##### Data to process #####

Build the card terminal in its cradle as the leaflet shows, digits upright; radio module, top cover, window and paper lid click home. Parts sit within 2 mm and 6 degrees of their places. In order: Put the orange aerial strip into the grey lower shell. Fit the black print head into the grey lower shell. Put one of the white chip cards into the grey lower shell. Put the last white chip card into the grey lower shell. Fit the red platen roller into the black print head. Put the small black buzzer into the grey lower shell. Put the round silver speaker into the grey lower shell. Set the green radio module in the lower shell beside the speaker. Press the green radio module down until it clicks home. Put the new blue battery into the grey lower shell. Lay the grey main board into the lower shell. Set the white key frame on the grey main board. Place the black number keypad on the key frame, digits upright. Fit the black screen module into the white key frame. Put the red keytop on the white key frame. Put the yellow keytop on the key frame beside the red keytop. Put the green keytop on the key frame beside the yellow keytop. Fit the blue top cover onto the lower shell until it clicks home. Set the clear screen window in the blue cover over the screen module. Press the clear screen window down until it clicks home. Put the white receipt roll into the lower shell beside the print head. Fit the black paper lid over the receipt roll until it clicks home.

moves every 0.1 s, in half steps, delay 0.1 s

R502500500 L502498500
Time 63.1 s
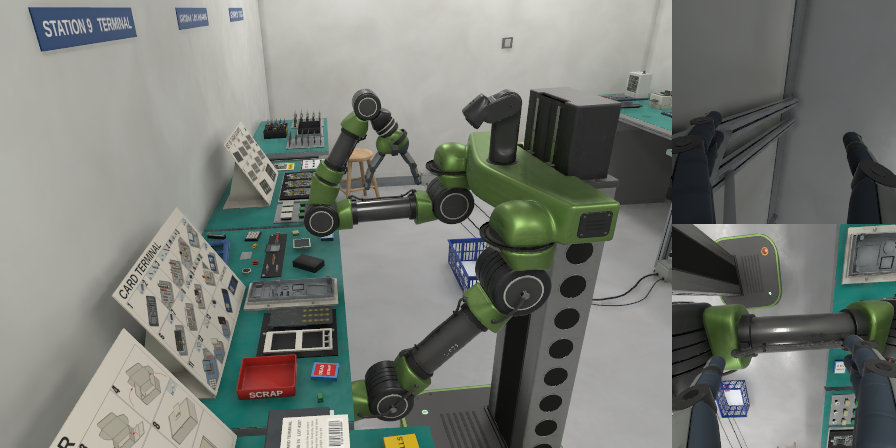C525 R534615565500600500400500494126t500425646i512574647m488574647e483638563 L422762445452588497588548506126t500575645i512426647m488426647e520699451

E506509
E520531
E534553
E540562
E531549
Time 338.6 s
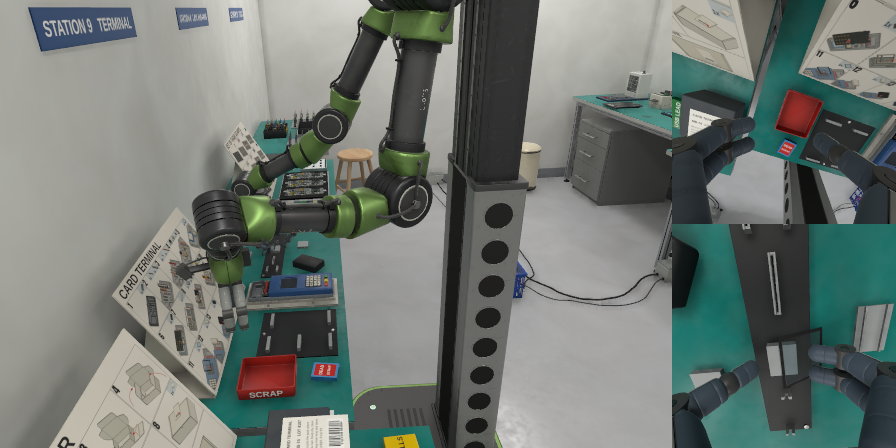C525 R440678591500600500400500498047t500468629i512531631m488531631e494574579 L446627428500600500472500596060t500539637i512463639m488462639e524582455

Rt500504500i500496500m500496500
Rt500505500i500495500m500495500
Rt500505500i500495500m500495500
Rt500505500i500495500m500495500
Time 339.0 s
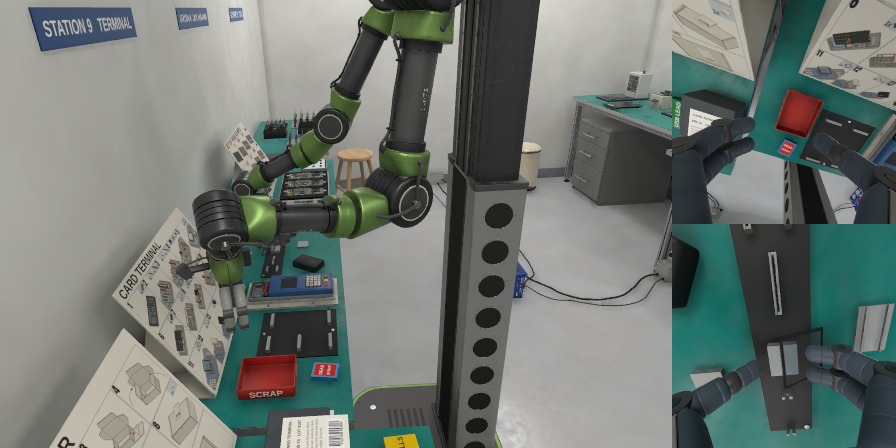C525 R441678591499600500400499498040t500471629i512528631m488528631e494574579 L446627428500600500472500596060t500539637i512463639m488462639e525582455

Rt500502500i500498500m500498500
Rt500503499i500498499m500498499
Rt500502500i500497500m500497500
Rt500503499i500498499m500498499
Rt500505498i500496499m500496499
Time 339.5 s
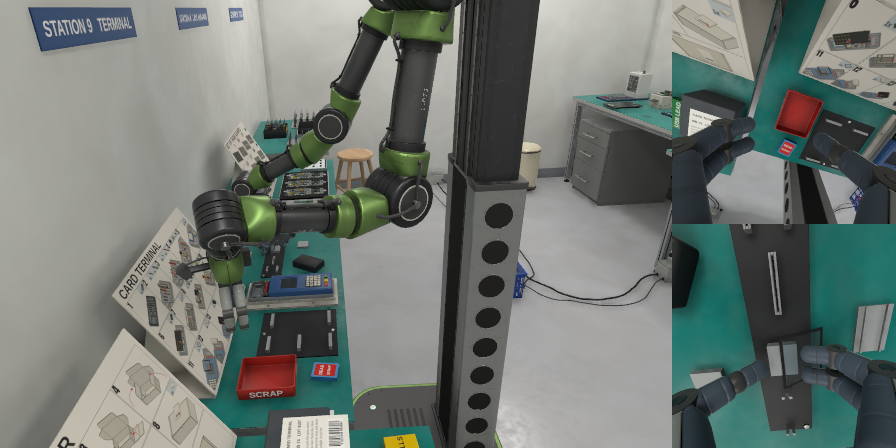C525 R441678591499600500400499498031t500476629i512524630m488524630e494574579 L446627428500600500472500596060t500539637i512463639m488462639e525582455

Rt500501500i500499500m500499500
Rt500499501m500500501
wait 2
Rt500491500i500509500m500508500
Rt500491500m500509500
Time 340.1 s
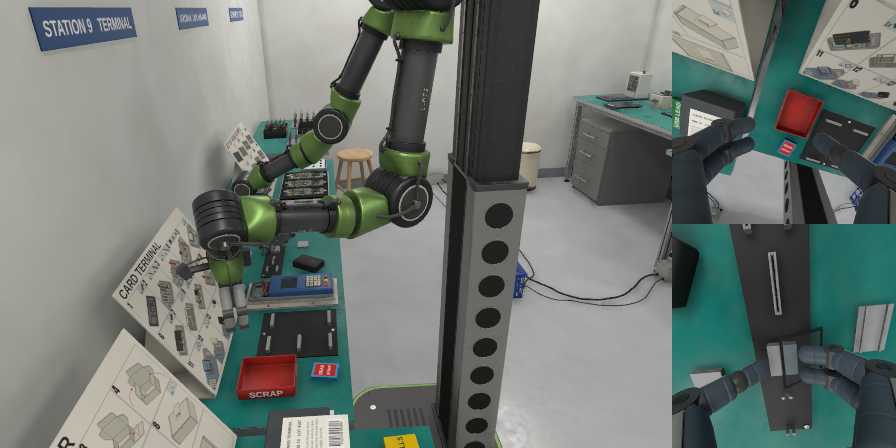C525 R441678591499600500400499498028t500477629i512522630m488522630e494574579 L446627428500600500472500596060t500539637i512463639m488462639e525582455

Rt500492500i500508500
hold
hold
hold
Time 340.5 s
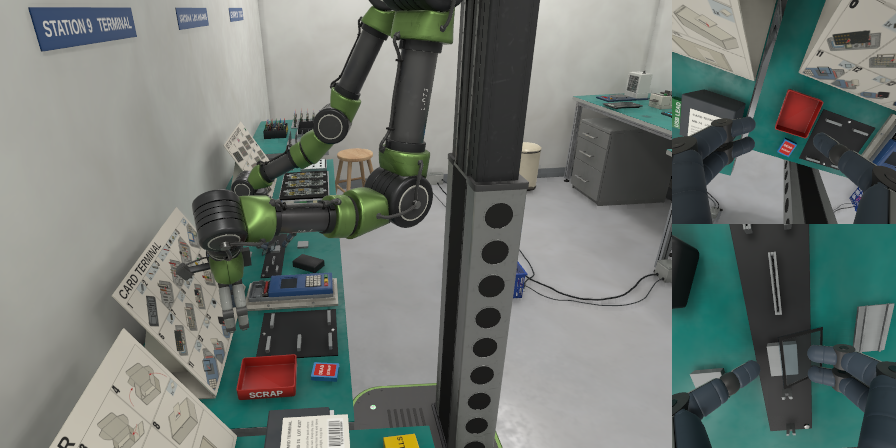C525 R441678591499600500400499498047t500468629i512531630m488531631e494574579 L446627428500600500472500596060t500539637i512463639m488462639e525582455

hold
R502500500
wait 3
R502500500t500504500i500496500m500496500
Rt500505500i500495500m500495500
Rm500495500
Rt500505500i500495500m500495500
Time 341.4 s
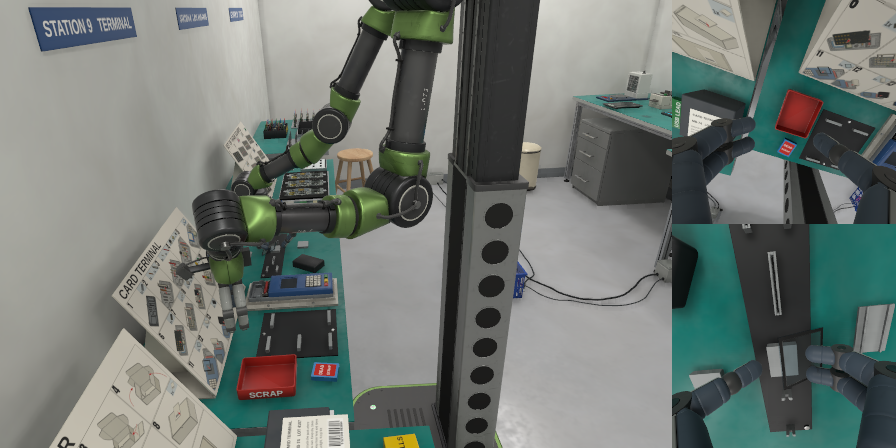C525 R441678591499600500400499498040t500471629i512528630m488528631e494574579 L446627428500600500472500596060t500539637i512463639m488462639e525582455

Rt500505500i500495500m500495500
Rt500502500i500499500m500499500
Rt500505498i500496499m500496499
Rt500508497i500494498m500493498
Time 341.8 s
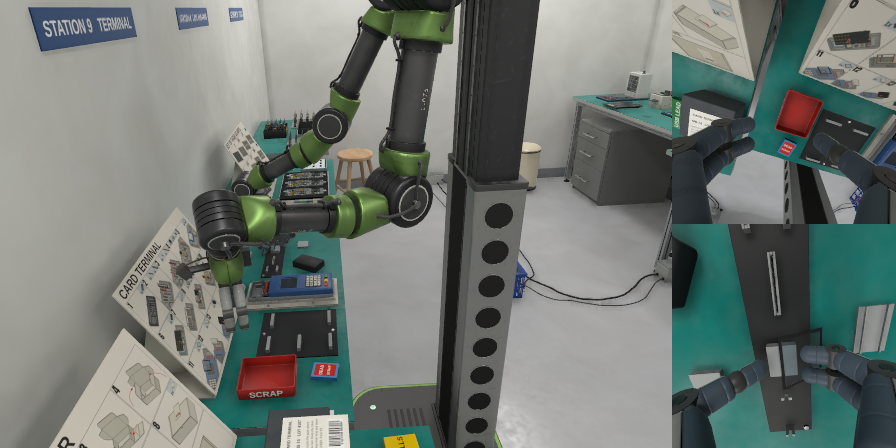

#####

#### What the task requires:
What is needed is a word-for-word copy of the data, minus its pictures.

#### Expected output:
Build the card terminal in its cradle as the leaflet shows, digits upright; radio module, top cover, window and paper lid click home. Parts sit within 2 mm and 6 degrees of their places. In order: Put the orange aerial strip into the grey lower shell. Fit the black print head into the grey lower shell. Put one of the white chip cards into the grey lower shell. Put the last white chip card into the grey lower shell. Fit the red platen roller into the black print head. Put the small black buzzer into the grey lower shell. Put the round silver speaker into the grey lower shell. Set the green radio module in the lower shell beside the speaker. Press the green radio module down until it clicks home. Put the new blue battery into the grey lower shell. Lay the grey main board into the lower shell. Set the white key frame on the grey main board. Place the black number keypad on the key frame, digits upright. Fit the black screen module into the white key frame. Put the red keytop on the white key frame. Put the yellow keytop on the key frame beside the red keytop. Put the green keytop on the key frame beside the yellow keytop. Fit the blue top cover onto the lower shell until it clicks home. Set the clear screen window in the blue cover over the screen module. Press the clear screen window down until it clicks home. Put the white receipt roll into the lower shell beside the print head. Fit the black paper lid over the receipt roll until it clicks home.

moves every 0.1 s, in half steps, delay 0.1 s

R502500500 L502498500
Time 63.1 s
C525 R534615565500600500400500494126t500425646i512574647m488574647e483638563 L422762445452588497588548506126t500575645i512426647m488426647e520699451

E506509
E520531
E534553
E540562
E531549
Time 338.6 s
C525 R440678591500600500400500498047t500468629i512531631m488531631e494574579 L446627428500600500472500596060t500539637i512463639m488462639e524582455

Rt500504500i500496500m500496500
Rt500505500i500495500m500495500
Rt500505500i500495500m500495500
Rt500505500i500495500m500495500
Time 339.0 s
C525 R441678591499600500400499498040t500471629i512528631m488528631e494574579 L446627428500600500472500596060t500539637i512463639m488462639e525582455

Rt500502500i500498500m500498500
Rt500503499i500498499m500498499
Rt500502500i500497500m500497500
Rt500503499i500498499m500498499
Rt500505498i500496499m500496499
Time 339.5 s
C525 R441678591499600500400499498031t500476629i512524630m488524630e494574579 L446627428500600500472500596060t500539637i512463639m488462639e525582455

Rt500501500i500499500m500499500
Rt500499501m500500501
wait 2
Rt500491500i500509500m500508500
Rt500491500m500509500
Time 340.1 s
C525 R441678591499600500400499498028t500477629i512522630m488522630e494574579 L446627428500600500472500596060t500539637i512463639m488462639e525582455

Rt500492500i500508500
hold
hold
hold
Time 340.5 s
C525 R441678591499600500400499498047t500468629i512531630m488531631e494574579 L446627428500600500472500596060t500539637i512463639m488462639e525582455

hold
R502500500
wait 3
R502500500t500504500i500496500m500496500
Rt500505500i500495500m500495500
Rm500495500
Rt500505500i500495500m500495500
Time 341.4 s
C525 R441678591499600500400499498040t500471629i512528630m488528631e494574579 L446627428500600500472500596060t500539637i512463639m488462639e525582455

Rt500505500i500495500m500495500
Rt500502500i500499500m500499500
Rt500505498i500496499m500496499
Rt500508497i500494498m500493498
Time 341.8 s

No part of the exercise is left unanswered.